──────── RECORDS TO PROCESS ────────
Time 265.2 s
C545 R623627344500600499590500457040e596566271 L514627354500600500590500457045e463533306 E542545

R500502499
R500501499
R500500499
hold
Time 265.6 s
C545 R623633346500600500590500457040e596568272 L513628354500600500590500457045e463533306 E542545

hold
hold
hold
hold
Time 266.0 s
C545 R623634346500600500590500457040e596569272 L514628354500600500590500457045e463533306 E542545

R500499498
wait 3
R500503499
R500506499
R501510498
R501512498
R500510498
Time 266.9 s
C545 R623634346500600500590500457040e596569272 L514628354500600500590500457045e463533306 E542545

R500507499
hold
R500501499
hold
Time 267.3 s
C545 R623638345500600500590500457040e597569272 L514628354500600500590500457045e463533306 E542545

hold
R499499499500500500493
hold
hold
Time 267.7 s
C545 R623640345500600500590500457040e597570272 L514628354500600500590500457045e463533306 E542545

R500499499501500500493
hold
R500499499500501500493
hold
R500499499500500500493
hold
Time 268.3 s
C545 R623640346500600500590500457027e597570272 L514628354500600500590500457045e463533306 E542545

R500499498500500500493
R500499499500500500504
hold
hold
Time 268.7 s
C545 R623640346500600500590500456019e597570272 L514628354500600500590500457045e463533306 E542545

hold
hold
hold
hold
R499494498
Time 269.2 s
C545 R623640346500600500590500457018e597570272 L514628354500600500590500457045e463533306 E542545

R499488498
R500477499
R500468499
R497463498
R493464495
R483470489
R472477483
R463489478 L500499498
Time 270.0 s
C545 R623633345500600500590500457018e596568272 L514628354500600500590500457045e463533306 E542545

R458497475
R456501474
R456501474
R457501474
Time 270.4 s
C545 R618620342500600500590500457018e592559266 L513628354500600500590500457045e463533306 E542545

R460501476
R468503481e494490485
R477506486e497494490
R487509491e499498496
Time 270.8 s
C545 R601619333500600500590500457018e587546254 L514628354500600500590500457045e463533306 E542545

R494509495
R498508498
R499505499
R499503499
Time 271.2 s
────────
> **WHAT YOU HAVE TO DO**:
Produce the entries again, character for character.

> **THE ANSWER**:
Time 265.2 s
C545 R623627344500600499590500457040e596566271 L514627354500600500590500457045e463533306 E542545

R500502499
R500501499
R500500499
hold
Time 265.6 s
C545 R623633346500600500590500457040e596568272 L513628354500600500590500457045e463533306 E542545

hold
hold
hold
hold
Time 266.0 s
C545 R623634346500600500590500457040e596569272 L514628354500600500590500457045e463533306 E542545

R500499498
wait 3
R500503499
R500506499
R501510498
R501512498
R500510498
Time 266.9 s
C545 R623634346500600500590500457040e596569272 L514628354500600500590500457045e463533306 E542545

R500507499
hold
R500501499
hold
Time 267.3 s
C545 R623638345500600500590500457040e597569272 L514628354500600500590500457045e463533306 E542545

hold
R499499499500500500493
hold
hold
Time 267.7 s
C545 R623640345500600500590500457040e597570272 L514628354500600500590500457045e463533306 E542545

R500499499501500500493
hold
R500499499500501500493
hold
R500499499500500500493
hold
Time 268.3 s
C545 R623640346500600500590500457027e597570272 L514628354500600500590500457045e463533306 E542545

R500499498500500500493
R500499499500500500504
hold
hold
Time 268.7 s
C545 R623640346500600500590500456019e597570272 L514628354500600500590500457045e463533306 E542545

hold
hold
hold
hold
R499494498
Time 269.2 s
C545 R623640346500600500590500457018e597570272 L514628354500600500590500457045e463533306 E542545

R499488498
R500477499
R500468499
R497463498
R493464495
R483470489
R472477483
R463489478 L500499498
Time 270.0 s
C545 R623633345500600500590500457018e596568272 L514628354500600500590500457045e463533306 E542545

R458497475
R456501474
R456501474
R457501474
Time 270.4 s
C545 R618620342500600500590500457018e592559266 L513628354500600500590500457045e463533306 E542545

R460501476
R468503481e494490485
R477506486e497494490
R487509491e499498496
Time 270.8 s
C545 R601619333500600500590500457018e587546254 L514628354500600500590500457045e463533306 E542545

R494509495
R498508498
R499505499
R499503499
Time 271.2 s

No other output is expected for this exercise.